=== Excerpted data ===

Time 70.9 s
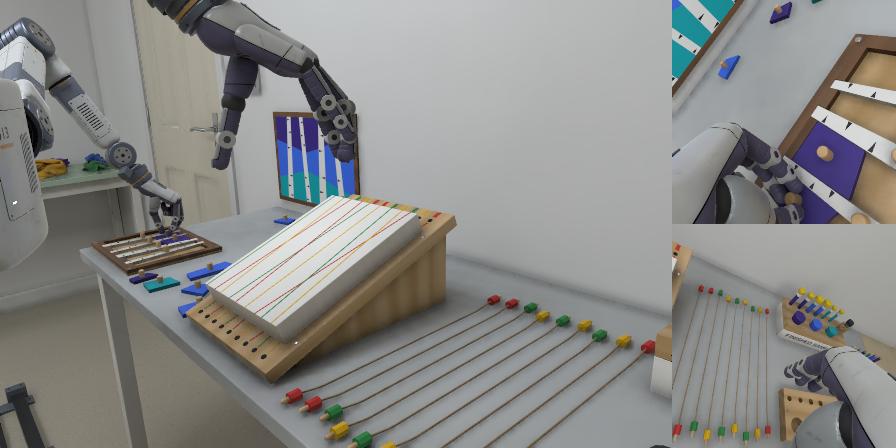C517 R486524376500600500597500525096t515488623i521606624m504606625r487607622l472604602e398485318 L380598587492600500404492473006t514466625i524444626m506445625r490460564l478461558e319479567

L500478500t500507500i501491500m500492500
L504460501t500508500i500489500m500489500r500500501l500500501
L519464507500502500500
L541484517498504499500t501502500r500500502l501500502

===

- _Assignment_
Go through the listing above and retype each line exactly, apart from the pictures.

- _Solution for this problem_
Time 70.9 s
C517 R486524376500600500597500525096t515488623i521606624m504606625r487607622l472604602e398485318 L380598587492600500404492473006t514466625i524444626m506445625r490460564l478461558e319479567

L500478500t500507500i501491500m500492500
L504460501t500508500i500489500m500489500r500500501l500500501
L519464507500502500500
L541484517498504499500t501502500r500500502l501500502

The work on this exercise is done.